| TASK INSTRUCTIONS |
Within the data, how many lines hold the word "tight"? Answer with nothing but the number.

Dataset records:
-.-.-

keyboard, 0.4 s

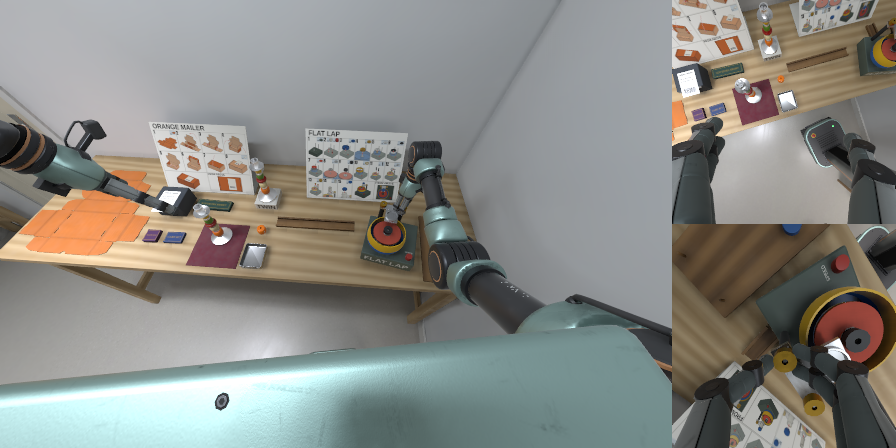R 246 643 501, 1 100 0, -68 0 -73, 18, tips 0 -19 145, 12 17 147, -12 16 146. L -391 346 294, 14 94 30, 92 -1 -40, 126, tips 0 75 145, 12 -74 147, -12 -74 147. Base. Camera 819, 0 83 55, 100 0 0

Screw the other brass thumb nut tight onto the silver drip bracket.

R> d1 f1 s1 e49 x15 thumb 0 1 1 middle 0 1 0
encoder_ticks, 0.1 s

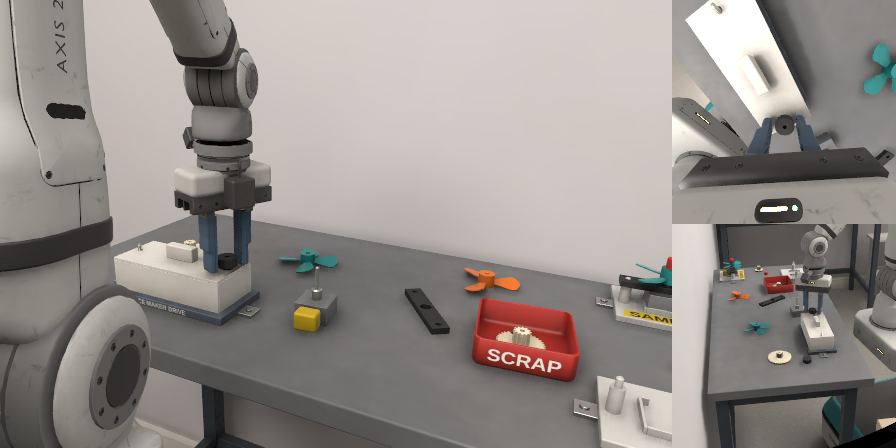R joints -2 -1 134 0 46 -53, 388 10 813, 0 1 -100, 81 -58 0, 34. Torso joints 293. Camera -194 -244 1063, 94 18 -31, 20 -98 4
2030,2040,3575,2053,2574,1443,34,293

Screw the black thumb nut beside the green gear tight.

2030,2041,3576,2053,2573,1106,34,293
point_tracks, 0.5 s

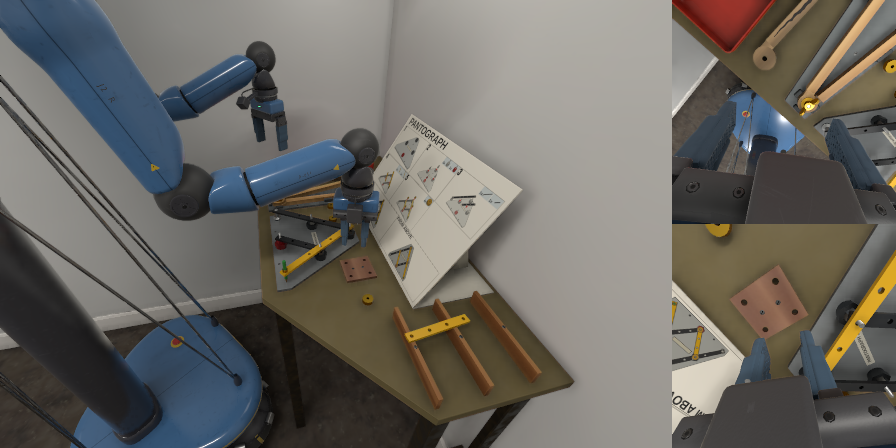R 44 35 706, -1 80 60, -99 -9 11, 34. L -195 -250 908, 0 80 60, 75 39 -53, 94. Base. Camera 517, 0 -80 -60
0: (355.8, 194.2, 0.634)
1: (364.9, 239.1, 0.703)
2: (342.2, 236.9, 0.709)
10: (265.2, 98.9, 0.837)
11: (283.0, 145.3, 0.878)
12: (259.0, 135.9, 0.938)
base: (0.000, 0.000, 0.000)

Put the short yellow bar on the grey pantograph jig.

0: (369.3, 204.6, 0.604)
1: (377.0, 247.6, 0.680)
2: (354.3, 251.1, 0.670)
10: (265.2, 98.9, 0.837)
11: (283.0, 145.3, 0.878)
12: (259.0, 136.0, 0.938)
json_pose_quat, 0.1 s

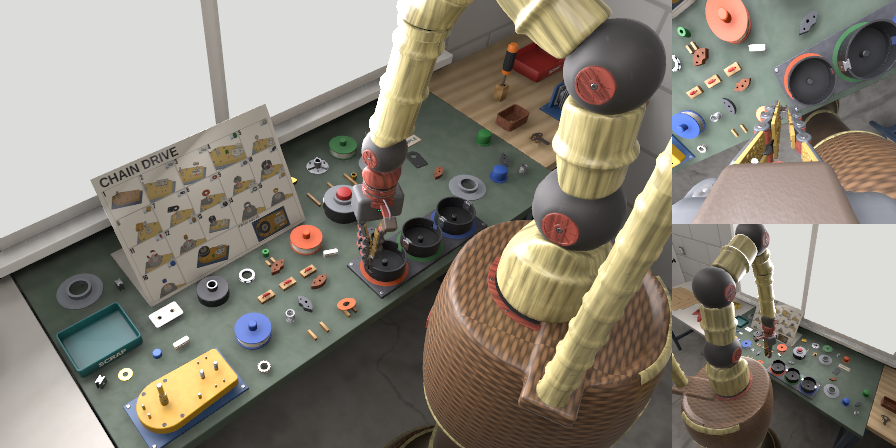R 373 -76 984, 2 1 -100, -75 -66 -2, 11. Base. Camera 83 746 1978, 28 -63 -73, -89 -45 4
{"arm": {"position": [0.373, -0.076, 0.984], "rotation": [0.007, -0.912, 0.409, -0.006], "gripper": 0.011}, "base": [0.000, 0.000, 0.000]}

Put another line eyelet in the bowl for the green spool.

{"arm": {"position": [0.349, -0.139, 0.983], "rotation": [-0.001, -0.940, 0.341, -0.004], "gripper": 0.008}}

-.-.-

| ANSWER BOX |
2